I knew that Tuesday, July fifth, was going to be a day larger than other days. I even think I knew what things would happen before they happened, but since they did I will never be sure whether I really knew.
I think I knew that the seventeen-jewel, shockproof Mr. Baker, who ticked the hours, would come rattling at my front door an hour before the bank opening time. He did before I had opened for business. I let him in and closed the doors after him.
“What an awful thing,” he said. “I was out of touch. I came back as soon as I heard.”
“Which awful thing, sir?”
“Why, the scandal! Those men are my friends, my old friends. I’ve got to do something.”
“They won’t even be questioned before election—just charged.”
“I know. Couldn’t we issue a statement of our belief in their innocence? Even a paid advertisement if necessary.”
“In what, sir? The
Bay Harbor Messenger
doesn’t come out until Thursday.”
“Well, something should be done.”
“I know.”
It was so formal. He must have known I knew. And yet he met my eyes and he seemed genuinely worried.

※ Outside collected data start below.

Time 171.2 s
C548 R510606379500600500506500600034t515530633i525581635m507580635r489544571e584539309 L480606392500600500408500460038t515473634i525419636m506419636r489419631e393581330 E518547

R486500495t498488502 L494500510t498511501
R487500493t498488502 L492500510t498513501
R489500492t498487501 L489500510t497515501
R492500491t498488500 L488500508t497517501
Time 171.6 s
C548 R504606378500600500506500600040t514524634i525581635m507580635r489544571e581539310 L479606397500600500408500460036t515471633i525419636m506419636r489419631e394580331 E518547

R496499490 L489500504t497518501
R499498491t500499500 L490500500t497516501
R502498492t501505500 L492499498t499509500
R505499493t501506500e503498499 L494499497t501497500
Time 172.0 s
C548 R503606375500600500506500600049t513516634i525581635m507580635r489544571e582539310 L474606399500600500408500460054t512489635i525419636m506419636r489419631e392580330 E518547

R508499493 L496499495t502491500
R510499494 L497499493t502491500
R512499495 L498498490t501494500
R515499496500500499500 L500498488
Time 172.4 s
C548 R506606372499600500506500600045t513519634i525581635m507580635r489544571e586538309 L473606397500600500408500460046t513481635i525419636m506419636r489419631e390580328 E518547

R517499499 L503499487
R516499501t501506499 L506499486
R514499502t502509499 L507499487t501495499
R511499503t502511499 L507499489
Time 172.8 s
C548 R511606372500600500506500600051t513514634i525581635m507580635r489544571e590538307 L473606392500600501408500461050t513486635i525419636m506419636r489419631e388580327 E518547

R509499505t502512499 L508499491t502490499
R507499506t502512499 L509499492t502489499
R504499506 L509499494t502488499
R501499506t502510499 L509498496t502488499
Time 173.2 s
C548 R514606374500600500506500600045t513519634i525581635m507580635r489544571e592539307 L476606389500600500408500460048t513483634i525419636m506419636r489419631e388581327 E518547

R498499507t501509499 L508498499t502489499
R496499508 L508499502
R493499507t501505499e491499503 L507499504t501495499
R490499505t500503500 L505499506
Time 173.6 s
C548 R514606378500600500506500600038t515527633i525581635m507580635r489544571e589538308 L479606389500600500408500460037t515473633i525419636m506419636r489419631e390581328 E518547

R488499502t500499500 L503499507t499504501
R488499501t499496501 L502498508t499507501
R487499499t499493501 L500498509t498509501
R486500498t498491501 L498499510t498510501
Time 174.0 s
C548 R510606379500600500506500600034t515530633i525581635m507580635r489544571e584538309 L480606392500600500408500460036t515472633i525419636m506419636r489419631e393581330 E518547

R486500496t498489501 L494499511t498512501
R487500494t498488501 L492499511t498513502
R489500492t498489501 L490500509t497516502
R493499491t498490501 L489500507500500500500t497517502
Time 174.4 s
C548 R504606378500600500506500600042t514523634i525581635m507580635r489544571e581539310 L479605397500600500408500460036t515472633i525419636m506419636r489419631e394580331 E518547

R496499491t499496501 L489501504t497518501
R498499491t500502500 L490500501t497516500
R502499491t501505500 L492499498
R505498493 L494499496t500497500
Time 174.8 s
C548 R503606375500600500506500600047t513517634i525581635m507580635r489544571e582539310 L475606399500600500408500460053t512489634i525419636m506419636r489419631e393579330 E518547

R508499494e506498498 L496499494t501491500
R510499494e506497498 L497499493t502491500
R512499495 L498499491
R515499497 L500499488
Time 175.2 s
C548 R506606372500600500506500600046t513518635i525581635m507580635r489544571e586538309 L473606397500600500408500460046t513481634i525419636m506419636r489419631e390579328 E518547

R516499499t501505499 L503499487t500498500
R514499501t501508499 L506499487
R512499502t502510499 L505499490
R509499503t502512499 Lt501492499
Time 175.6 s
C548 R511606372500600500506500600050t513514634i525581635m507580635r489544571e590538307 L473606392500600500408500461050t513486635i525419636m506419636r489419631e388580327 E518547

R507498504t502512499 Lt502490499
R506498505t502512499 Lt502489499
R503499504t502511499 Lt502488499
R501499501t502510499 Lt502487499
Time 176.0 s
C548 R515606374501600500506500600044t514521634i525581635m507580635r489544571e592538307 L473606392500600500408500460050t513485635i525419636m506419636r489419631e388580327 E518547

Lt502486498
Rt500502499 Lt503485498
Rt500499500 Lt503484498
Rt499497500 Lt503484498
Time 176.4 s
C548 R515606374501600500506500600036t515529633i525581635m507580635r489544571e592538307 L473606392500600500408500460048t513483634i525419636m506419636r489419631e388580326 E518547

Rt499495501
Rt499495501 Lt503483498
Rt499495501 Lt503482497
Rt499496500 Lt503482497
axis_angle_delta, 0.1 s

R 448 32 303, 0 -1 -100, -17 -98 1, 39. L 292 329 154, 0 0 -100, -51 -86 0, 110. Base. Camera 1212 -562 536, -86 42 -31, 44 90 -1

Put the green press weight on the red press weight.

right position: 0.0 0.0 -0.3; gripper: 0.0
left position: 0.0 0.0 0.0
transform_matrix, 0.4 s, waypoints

“The crazy fringe will ruin town elections unless we do something. We’ve got to offer new candidates. We don’t have any choice. It’s a terrible thing to do to old friends, but they’d be the first to know we can’t let the egghead fringe get in.”
“Why don’t you talk to them?”
“They’re bruised and mad. They haven’t had time to think it out. Did Marullo come?”
“He sent a friend. I bought the store for three thousand.”
“That’s good. You got a bargain. Get the papers?”
“Yes.”
“Well, if he jumps, the bills are listed.”
“He won’t jump. He wants to go. He’s tired.”
“I never trusted him. Never knew what he had his fingers in.”
“Was he a crook, sir?”
“He was tricky, played both sides of the street. He’s worth a lot if he can dispose of his property, but three thousand—that’s a giveaway.”
“He liked me.”
“He must have. Who did he send, the Mafia?”
“A government man. You see, Marullo trusted me.”
Mr. Baker clasped his brow, and that was out of character. “Why didn’t I think of it? You’re the man. Good family, reliable, property-owner, businessman, respected. You don’t have an enemy in town. Of course you’re the man.”
“The man?”
“For Town Manager.”
“I’ve only been a businessman since Saturday.”
“You know what I mean. Around you we could get respectable new faces. Why, it’s the perfect way.”
“From grocery clerk to Town Manager?”
“Nobody ever thought of a Hawley as a grocery clerk.”
“I did. Mary did.”
“But you aren’t. We can announce it today before that crazy fringe gets set.”
“I’ll have to consider it from keelson to skys’l.”
“There’s no time.”
“Who had you thought of before?”
“Before what?”
“Before the council burned. I’ll talk to you later. Saturday was a big day. I could have sold the scales.”
“You can make a nice thing of this store, Ethan. I advise you to build it up and sell it. You’re going to be too big to wait on customers. Is there any word at all about Danny?”
“Not yet. Not so far.”
“You shouldn’t have given him money.”
“Perhaps not. I thought I was doing a good deed.”
“Of course you did. Of course you did.”
“Mr. Baker, sir—what happened to the
Belle-Adair
?”
“What happened? Why, she burned.”
“In the harbor—how did it start, sir?”